Le Conseil supérieur de la magistrature (dont, rappelons-le, le Procureur général fait lui-même partie) est finalement prié de «se renseigner auprès des diverses autorités compétentes». Autrement dit, des agents des différents services, et du service psychologique de la police. Cela pour évaluer le bon fonctionnement du système judiciaire.
Ainsi que pour «établir une enquête de satisfaction directement auprès des différents fonctionnaires». Objectif: faire la lumière sur les «pratiques» et l’étendue réelle du pouvoir du Procureur général Olivier Jornot.
«Anonyme et imprécise»
Confronté à ce courrier, et contacté pour confirmer sa bonne réception, le service de communication du pouvoir judiciaire genevois botte en touche.
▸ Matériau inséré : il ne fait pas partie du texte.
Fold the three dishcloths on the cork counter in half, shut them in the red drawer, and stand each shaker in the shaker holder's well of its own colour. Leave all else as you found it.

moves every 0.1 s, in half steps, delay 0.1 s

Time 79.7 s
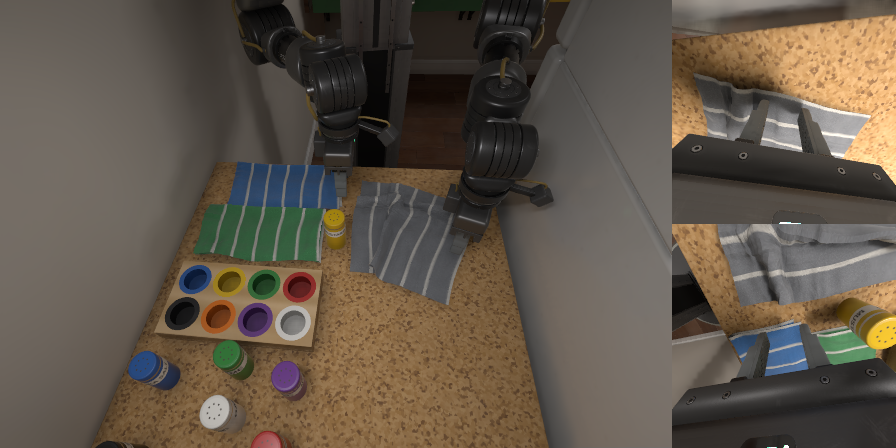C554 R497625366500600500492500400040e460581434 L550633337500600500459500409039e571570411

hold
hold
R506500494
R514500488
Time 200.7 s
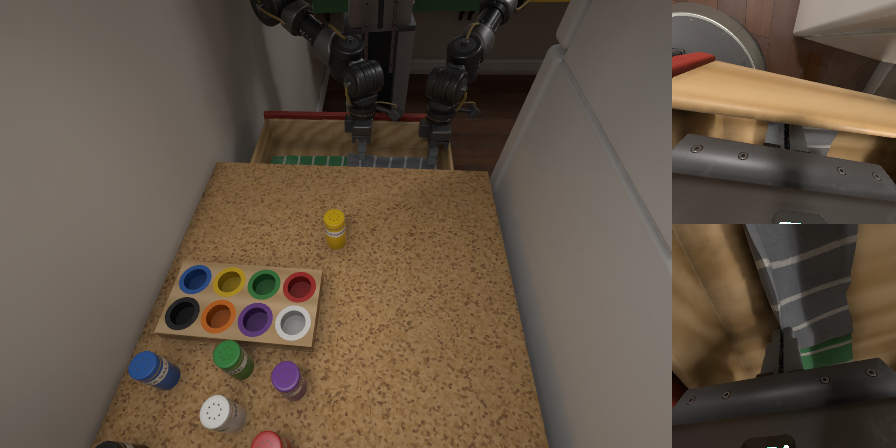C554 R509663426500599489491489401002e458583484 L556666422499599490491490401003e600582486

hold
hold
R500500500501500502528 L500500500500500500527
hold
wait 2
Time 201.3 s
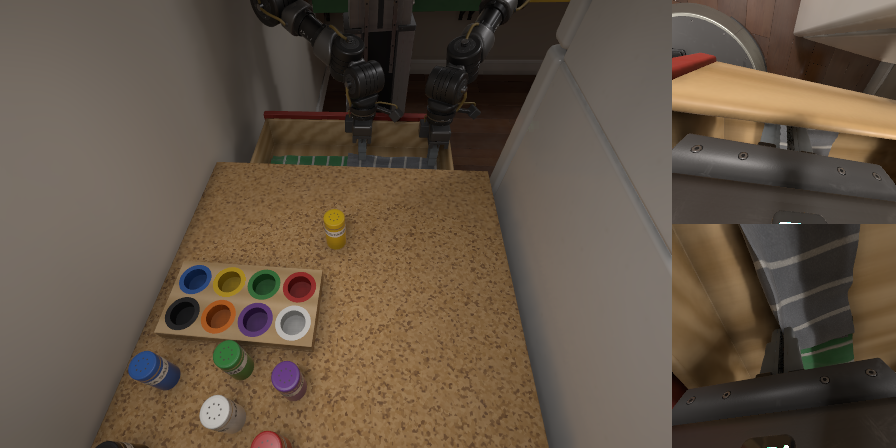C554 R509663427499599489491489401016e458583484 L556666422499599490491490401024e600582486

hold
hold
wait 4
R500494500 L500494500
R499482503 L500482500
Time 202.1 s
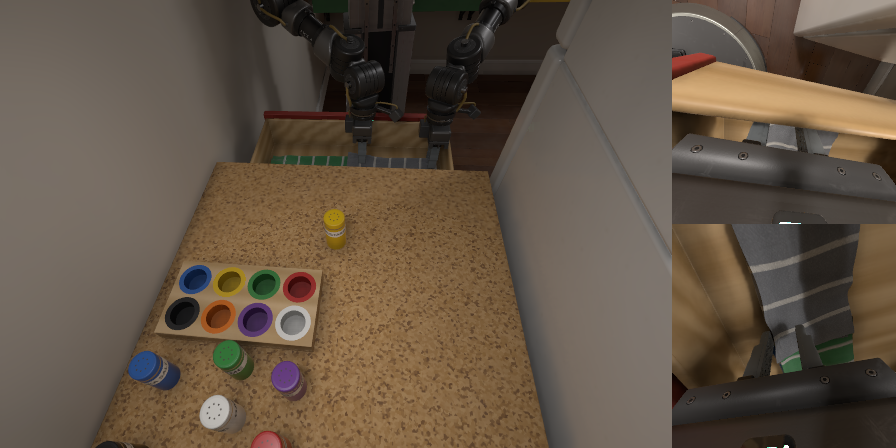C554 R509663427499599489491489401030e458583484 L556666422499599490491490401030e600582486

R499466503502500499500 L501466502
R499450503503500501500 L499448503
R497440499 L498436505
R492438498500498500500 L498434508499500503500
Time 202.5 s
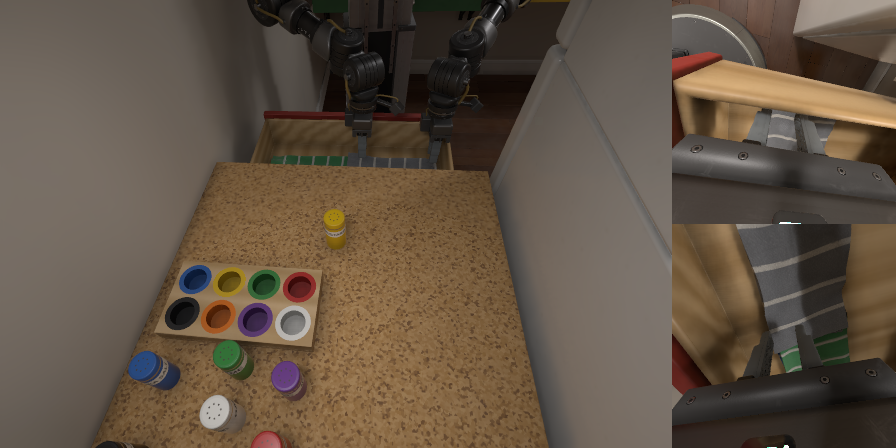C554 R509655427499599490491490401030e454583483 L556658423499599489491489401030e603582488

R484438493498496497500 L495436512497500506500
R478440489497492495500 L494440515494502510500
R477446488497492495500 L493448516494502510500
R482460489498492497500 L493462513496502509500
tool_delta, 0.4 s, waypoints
Il nous indique simplement que «le Conseil supérieur de la magistrature ne répond pas à ce type de question».
Mauro Poggia, ministre du Département de la Sécurité (DSPS) nous assure quant à lui avoir bien reçu une copie du texte. Il a bien voulu s’exprimer et déplore surtout l’absence de noms en bas de page: «Je laisserai le destinataire principal de cette lettre y répondre s’il le souhaite. Mais je pense que, si l’on veut véritablement mettre en cause le comportement de quelqu’un, il ne faut pas le faire de manière anonyme.»
Il souligne aussi l’imprécision du texte: «Factuellement, cette lettre reste assez floue. C’est une critique d’ordre général. J’en prends acte, mais je n’ai pas d’autre commentaire à faire en l’état actuel.»
Et le magistrat de préciser que, de manière générale, l’on ne donne pas suite aux lettres anonymes adressées à l’État. À moins que des faits graves y soient précisément dénoncés.